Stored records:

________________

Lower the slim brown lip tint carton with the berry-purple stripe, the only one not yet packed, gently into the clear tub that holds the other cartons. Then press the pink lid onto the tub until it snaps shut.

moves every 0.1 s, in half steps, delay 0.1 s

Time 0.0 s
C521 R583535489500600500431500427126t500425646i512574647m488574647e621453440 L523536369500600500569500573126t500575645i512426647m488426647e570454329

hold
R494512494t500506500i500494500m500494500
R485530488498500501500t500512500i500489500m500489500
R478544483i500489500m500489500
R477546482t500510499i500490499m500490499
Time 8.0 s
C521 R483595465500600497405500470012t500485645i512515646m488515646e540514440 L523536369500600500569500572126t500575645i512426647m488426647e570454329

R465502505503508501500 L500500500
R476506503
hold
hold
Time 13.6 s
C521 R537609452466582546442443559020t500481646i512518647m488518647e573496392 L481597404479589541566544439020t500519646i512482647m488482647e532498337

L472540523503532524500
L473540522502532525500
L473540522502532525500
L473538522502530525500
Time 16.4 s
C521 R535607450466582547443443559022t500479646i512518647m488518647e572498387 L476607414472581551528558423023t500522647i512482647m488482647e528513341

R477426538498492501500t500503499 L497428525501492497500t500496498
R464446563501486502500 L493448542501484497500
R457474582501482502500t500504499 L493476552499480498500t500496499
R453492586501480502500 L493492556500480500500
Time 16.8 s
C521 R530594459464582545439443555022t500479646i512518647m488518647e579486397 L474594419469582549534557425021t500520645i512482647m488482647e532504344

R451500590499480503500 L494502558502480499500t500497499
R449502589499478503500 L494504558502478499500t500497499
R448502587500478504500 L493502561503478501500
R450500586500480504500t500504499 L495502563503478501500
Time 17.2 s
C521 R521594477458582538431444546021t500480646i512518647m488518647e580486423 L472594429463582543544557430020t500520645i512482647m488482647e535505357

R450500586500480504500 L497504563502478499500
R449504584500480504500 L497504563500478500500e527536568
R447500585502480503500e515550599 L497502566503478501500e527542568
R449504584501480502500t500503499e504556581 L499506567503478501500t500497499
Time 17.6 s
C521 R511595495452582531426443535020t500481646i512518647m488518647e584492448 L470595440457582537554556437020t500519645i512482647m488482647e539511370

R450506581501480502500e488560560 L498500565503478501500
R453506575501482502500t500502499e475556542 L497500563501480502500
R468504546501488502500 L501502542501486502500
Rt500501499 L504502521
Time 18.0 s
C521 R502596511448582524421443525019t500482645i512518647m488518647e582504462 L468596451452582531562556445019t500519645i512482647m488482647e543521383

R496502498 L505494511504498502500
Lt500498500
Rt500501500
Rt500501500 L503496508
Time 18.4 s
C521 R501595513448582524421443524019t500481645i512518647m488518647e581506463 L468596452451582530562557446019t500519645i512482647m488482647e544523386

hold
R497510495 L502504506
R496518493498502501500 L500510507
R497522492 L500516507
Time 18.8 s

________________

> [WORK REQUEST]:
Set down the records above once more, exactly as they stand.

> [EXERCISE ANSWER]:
Lower the slim brown lip tint carton with the berry-purple stripe, the only one not yet packed, gently into the clear tub that holds the other cartons. Then press the pink lid onto the tub until it snaps shut.

moves every 0.1 s, in half steps, delay 0.1 s

Time 0.0 s
C521 R583535489500600500431500427126t500425646i512574647m488574647e621453440 L523536369500600500569500573126t500575645i512426647m488426647e570454329

hold
R494512494t500506500i500494500m500494500
R485530488498500501500t500512500i500489500m500489500
R478544483i500489500m500489500
R477546482t500510499i500490499m500490499
Time 8.0 s
C521 R483595465500600497405500470012t500485645i512515646m488515646e540514440 L523536369500600500569500572126t500575645i512426647m488426647e570454329

R465502505503508501500 L500500500
R476506503
hold
hold
Time 13.6 s
C521 R537609452466582546442443559020t500481646i512518647m488518647e573496392 L481597404479589541566544439020t500519646i512482647m488482647e532498337

L472540523503532524500
L473540522502532525500
L473540522502532525500
L473538522502530525500
Time 16.4 s
C521 R535607450466582547443443559022t500479646i512518647m488518647e572498387 L476607414472581551528558423023t500522647i512482647m488482647e528513341

R477426538498492501500t500503499 L497428525501492497500t500496498
R464446563501486502500 L493448542501484497500
R457474582501482502500t500504499 L493476552499480498500t500496499
R453492586501480502500 L493492556500480500500
Time 16.8 s
C521 R530594459464582545439443555022t500479646i512518647m488518647e579486397 L474594419469582549534557425021t500520645i512482647m488482647e532504344

R451500590499480503500 L494502558502480499500t500497499
R449502589499478503500 L494504558502478499500t500497499
R448502587500478504500 L493502561503478501500
R450500586500480504500t500504499 L495502563503478501500
Time 17.2 s
C521 R521594477458582538431444546021t500480646i512518647m488518647e580486423 L472594429463582543544557430020t500520645i512482647m488482647e535505357

R450500586500480504500 L497504563502478499500
R449504584500480504500 L497504563500478500500e527536568
R447500585502480503500e515550599 L497502566503478501500e527542568
R449504584501480502500t500503499e504556581 L499506567503478501500t500497499
Time 17.6 s
C521 R511595495452582531426443535020t500481646i512518647m488518647e584492448 L470595440457582537554556437020t500519645i512482647m488482647e539511370

R450506581501480502500e488560560 L498500565503478501500
R453506575501482502500t500502499e475556542 L497500563501480502500
R468504546501488502500 L501502542501486502500
Rt500501499 L504502521
Time 18.0 s
C521 R502596511448582524421443525019t500482645i512518647m488518647e582504462 L468596451452582531562556445019t500519645i512482647m488482647e543521383

R496502498 L505494511504498502500
Lt500498500
Rt500501500
Rt500501500 L503496508
Time 18.4 s
C521 R501595513448582524421443524019t500481645i512518647m488518647e581506463 L468596452451582530562557446019t500519645i512482647m488482647e544523386

hold
R497510495 L502504506
R496518493498502501500 L500510507
R497522492 L500516507
Time 18.8 s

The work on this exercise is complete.